Department of Statistics, TU Dortmund University, 44221, Dortmund, Germany.
BMC Med Inform Decis Mak. 2021 Dec 7;21(1):342. doi: 10.1186/s12911-021-01698-1.
An important task in clinical medicine is the construction of risk prediction models for specific subgroups of patients based on high-dimensional molecular measurements such as gene expression data. Major objectives in modeling high-dimensional data are good prediction performance and feature selection to find a subset of predictors that are truly associated with a clinical outcome such as a time-to-event endpoint. In clinical practice, this task is challenging since patient cohorts are typically small and can be heterogeneous with regard to their relationship between predictors and outcome.
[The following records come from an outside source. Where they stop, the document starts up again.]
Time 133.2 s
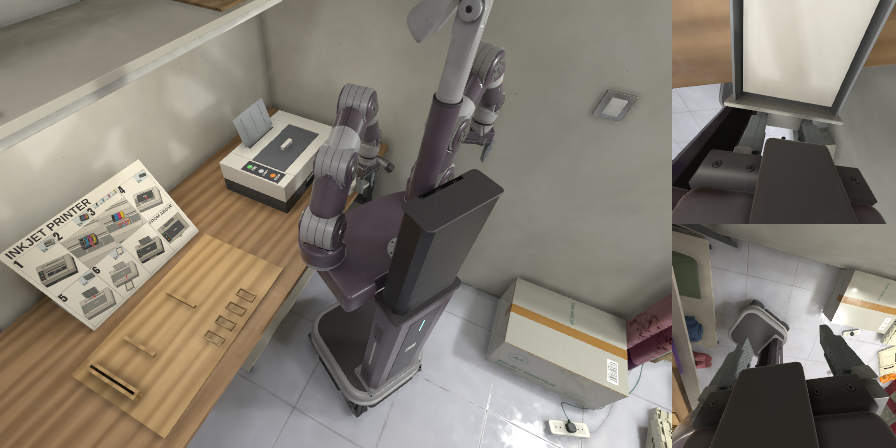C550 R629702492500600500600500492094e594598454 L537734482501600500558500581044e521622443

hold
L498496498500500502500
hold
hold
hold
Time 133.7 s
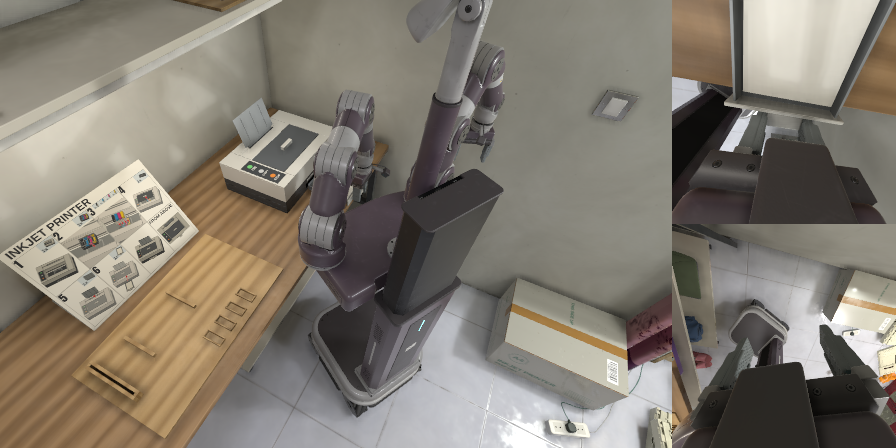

When data of several subgroups of patients with the same or similar disease are available, it is tempting to combine them to increase sample size, such as in multicenter studies. However, heterogeneity between subgroups can lead to biased results and subgroup-specific effects may remain undetected.
For this situation, we propose a penalized Cox regression model with a weighted version of the Cox partial likelihood that includes patients of all subgroups but assigns them individual weights based on their subgroup affiliation. The weights are estimated from the data such that patients who are likely to belong to the subgroup of interest obtain higher weights in the subgroup-specific model.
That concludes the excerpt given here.